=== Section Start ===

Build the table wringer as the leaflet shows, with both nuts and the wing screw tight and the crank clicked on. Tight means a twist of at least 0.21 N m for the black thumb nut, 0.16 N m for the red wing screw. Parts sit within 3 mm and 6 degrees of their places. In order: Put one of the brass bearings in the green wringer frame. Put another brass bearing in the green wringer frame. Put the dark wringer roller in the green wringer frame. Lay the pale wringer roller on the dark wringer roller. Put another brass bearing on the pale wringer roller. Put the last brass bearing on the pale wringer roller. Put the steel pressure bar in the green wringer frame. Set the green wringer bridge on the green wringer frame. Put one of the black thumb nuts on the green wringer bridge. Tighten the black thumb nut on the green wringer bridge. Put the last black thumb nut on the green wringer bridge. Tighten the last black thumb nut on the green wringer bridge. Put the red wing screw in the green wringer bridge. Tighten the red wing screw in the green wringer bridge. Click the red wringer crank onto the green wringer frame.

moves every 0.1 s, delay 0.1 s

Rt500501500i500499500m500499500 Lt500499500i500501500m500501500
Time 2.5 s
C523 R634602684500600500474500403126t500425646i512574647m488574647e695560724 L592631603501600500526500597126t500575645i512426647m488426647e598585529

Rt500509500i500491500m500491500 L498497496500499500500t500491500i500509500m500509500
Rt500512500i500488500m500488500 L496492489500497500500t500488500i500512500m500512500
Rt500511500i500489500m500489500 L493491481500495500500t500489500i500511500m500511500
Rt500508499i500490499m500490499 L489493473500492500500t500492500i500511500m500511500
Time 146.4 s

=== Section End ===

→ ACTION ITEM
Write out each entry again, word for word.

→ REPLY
Build the table wringer as the leaflet shows, with both nuts and the wing screw tight and the crank clicked on. Tight means a twist of at least 0.21 N m for the black thumb nut, 0.16 N m for the red wing screw. Parts sit within 3 mm and 6 degrees of their places. In order: Put one of the brass bearings in the green wringer frame. Put another brass bearing in the green wringer frame. Put the dark wringer roller in the green wringer frame. Lay the pale wringer roller on the dark wringer roller. Put another brass bearing on the pale wringer roller. Put the last brass bearing on the pale wringer roller. Put the steel pressure bar in the green wringer frame. Set the green wringer bridge on the green wringer frame. Put one of the black thumb nuts on the green wringer bridge. Tighten the black thumb nut on the green wringer bridge. Put the last black thumb nut on the green wringer bridge. Tighten the last black thumb nut on the green wringer bridge. Put the red wing screw in the green wringer bridge. Tighten the red wing screw in the green wringer bridge. Click the red wringer crank onto the green wringer frame.

moves every 0.1 s, delay 0.1 s

Rt500501500i500499500m500499500 Lt500499500i500501500m500501500
Time 2.5 s
C523 R634602684500600500474500403126t500425646i512574647m488574647e695560724 L592631603501600500526500597126t500575645i512426647m488426647e598585529

Rt500509500i500491500m500491500 L498497496500499500500t500491500i500509500m500509500
Rt500512500i500488500m500488500 L496492489500497500500t500488500i500512500m500512500
Rt500511500i500489500m500489500 L493491481500495500500t500489500i500511500m500511500
Rt500508499i500490499m500490499 L489493473500492500500t500492500i500511500m500511500
Time 146.4 s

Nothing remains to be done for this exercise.